Clearstream 2 : assaut à fleurets mouchetés entre Villepin et Rondot
La formule en a surpris plus d'un dans la grande salle de la Cour d'appel de Paris : “je suis d'accord à 100% avec le général Rondot” lance Dominique de Villepin, en se dépliant pour monter à la barre. L'ex-Premier ministre était en veine d'amabilités avec l'officier du renseignement, qui se dit rigide parce qu'il “ne se tient pas avachi” : “le général Rondot a raison” par ci, les sourires par là, des hochements de tête venus du fond du cœur quand les déclarations des deux hommes s'accordaient. Le diplomate Villepin était à la manœuvre.
Pas besoin d'être grand clerc pour comprendre que Dominique de Villepin avait tout intérêt à caresser l'ombrageux militaire dans le sens du poil. Ses déclarations dans le dossier et en première instance contredisent les siennes sur des points essentiels. Et L'officier, raide dans son costume strict, a annoncé d'entrée de jeu la couleur en prévenant qu'il en avait assez d'être le “berniche”, terme d'argot du Morvan, où il réside, pour désigner l'idiot du village. Et de prévenir qu'il ne répondrait à aucune question mettant en cause son “honneur militaire”, principe auquel il s'est tenu, au grand dam de quelques avocats.

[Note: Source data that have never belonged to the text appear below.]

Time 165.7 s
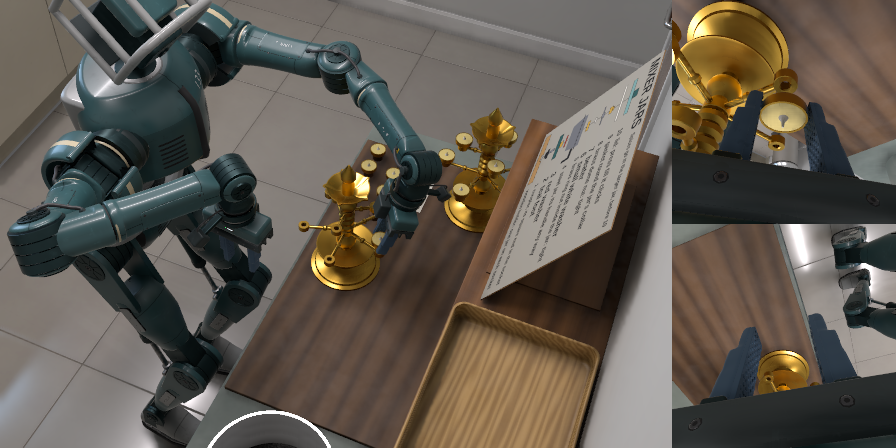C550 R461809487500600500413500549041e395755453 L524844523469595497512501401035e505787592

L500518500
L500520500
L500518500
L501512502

D'entrée, le général a envoyé quelques fines flèches dans la défense de Dominique de Villepin :“il y a quelqu'un ici qui sait comment fonctionnent les services de renseignement, c'est Dominique de Villepin. Quand il parle de cela, il sait de quoi il parle en tant qu'initiateur, de donneur d'ordre”. Autrement dit : les lampistes ne sont pas prêts à porter le chapeau.
"Cher ami, faites au mieux"
Des divergences assez profondes sont apparues entre les deux hommes tout au long de leur confrontation à fleurets mouchetés. Sur la date à laquelle le général Rondot a certifié que les listings étaient faux par exemple : en juillet 2004, assure l'officier. En octobre 2004, répond l'ex-Premier ministre. Le point est essentiel, car il est reproché à Dominique de Villepin d'avoir volontairement laissé courir l'affaire pour atteindre Nicolas Sarkozy.
_ Désaccord également sur la garde à vue d'Imad lahoud dans une affaire d'escroquerie, en mars 2004. Le général assure qu'il a reçu un coup de téléphone de Jean-Louis Gergorin, puis dans la foulée de Dominique de Villepin qui a paru informé, et qui aurait évoqué l'affaire en premier et lui aurait demandé de faire libérer “la source”. L'ancien Premier ministre convient qu'il a appelé, mais pour parler des attentats de Madrid, que c'est l'officier qui a parlé le premier des problèmes liés à l'affaire Clearstream et qu'il a mal interprété la conversation : “Allo ? Oui ?... oui... oui... Bon ! C'est comme ça que je parle au téléphone (...) Quand il y a le feu au Congo-Brazzaville, quand il y a le feu à Kinshasa... L'ambassadeur appelle... et le ministre des Affaires étrangères a toujours la même réponse : “cher ami, faites au mieux””. Le général confirme qu'“avec Dominique de Villepin, c'est toujours bref”.
Pas de réunion de conspirateurs
Pourtant, le témoignage du général Rondot n'aura pas été aussi foudroyant que pouvait le redouter la défense de Dominique de Villepin. D'abord, l'officier, bien que susceptible, a lui aussi mis les formes face au ministre. Ensuite, pendant que le “mousquetaire” faisait des courbettes sur la forme, ses avocats se montraient plus incisifs sur le fond, poussant parfois le général dans ses retranchements.
Mais surtout, c'est Philippe Rondot lui-même qui a desserré la corde, en donnant son opinion sur l'affaire : “Imad Lahoud a été à la source, Jean-Louis Gergorin est entré dans le jeu, je pense de bonne foi, car il prenait des risques énormes si ça retombait sur lui. Jamais Dominique de Villepin ne m'a fait état de la présence de Nicolas Sarkozy dans ces listings. Jamais Dominique de Villepin ne m'a demandé de monter un coup avec la complicité de Jean-Louis Gergorin et d'Imad Lahoud”.
Il a même eu l'amabilité de préciser que la réunion du 9 janvier, au cours de laquelle l'affaire est évoquée officiellement pour la première fois avec Dominique de Villepin “n'était pas une réunion de conspirateurs”.
Profonds hochements de tête de l'ancien ministre.